De Pauw Dit is maar één van de poses die hij aanneemt. Hij wist wie hij was en waar hij stond, maar hij vergeleek zichzelf ook regelmatig met Socrates, Homerus, Milton, Joyce ... Dat vind ik er zo geestig aan, dat het alle kanten uitslaat. Hij deed dat erg graag, provoceren. Dat was wat Vlaanderen, zeker toen, heel erg schokte. Van schrijvers werd een soort bedachtzaamheid verwacht, een soort van eruditie. Claus was wel erudiet, maar niet sereen, niet bedachtzaam; een dandy, en dat hadden we nog niet gehad.
Hoe verwerkt u het amalgaam van dialecten, eigen aan het werk van Claus, in de voorstelling?
De Pauw Ik spreek woord voor woord wat hij gezegd heeft, en dat is een Claus-taal. Zeer moeilijk om te leren, er staan immers weinig zinnen in die we in het alledaagse leven zouden zeggen. Ook in zijn interviews sprak hij een taal met een soort literaire klop, maar die toch Vlaams gekleurd was en heel erg eigen gemaakt. De woorden van de monoloog heeft Claus één voor één uitgesproken. En zo zal ik ze zeggen.
De voorstelling beeldt een interviewsituatie uit. Claus vond interviews “een onaangename aftakking van zijn literaire werk”, iets waar hij zijn genie liever niet aan verspilde. Geldt voor u hetzelfde?

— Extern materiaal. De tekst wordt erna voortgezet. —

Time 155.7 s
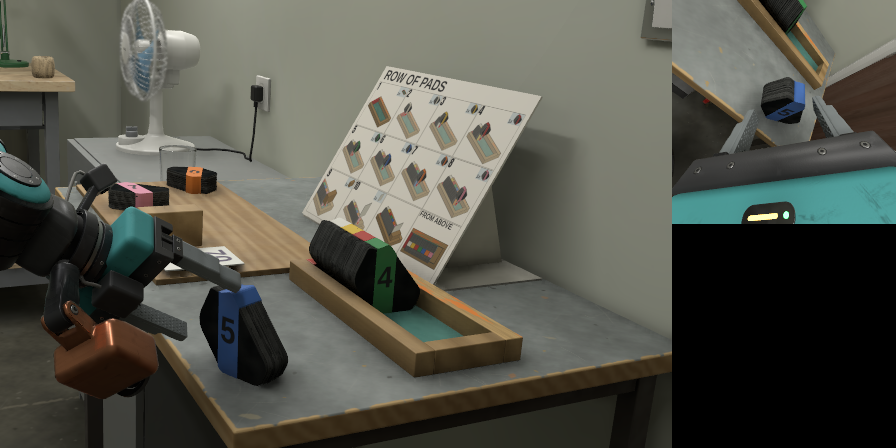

De Pauw Theater is een toonkunst: je gaat op de scène staan, gewoon, zonder te moeten zagen over wat je doet. De schrijver is lang alleen geweest met dat boek en komt er dan mee buiten. Maar Claus was genoeg acteur om graag in de spots te staan. Ik denk dat hij zelf ook wel wist dat hij tijdens interviews zo’n straffe, boeiende dingen zei, dat die ook een beetje als een deel van zijn werk gezien mochten worden. Ik zou niet willen dat ze mijn interviews allemaal beginnen uit te schrijven. In eerste instantie wou hij dat evenmin, maar hij heeft uiteindelijk wel meegewerkt aan het boek van Mark Schaevers. De interviews die hij gedaan heeft, zijn gewoon prachtig en erg grappig. Soms kon hij ook heel kortaf zijn tegen interviewers, waarvan hij wel eens zei dat ze hetzelfde IQ hadden als platvissen. Hij bleef altijd de baas in het gesprek; hij keek neer op interviewers, of ten minste, dat was een pose die hij aannam. Ik heb het neerkijken letterlijk genomen en sta daarom met een dwerg op de scène, Chris Willemsen, die de zwijgende interviewer speelt. Het is een hard beeld, maar wel één waarvan ik denk dat het ook emotioneel werkt.
Is er een vraag die wij als interviewers niet aan u mogen stellen, of u bestempelt ons als "platvissen"?
De Pauw (lacht) Ik heb in heel mijn leven één interviewer weggestuurd omdat die zich neerzette en zei: “Sorry, ik heb nog nooit iets van u gezien, maar ik moest iemand vervangen.” Dan haal ik mijn vervanger er ook bij. Er zullen wel vragen bestaan waar ik niet op antwoord, zeker als het te persoonlijk wordt. Zolang het over mijn kunst gaat, kan alles gevraagd worden.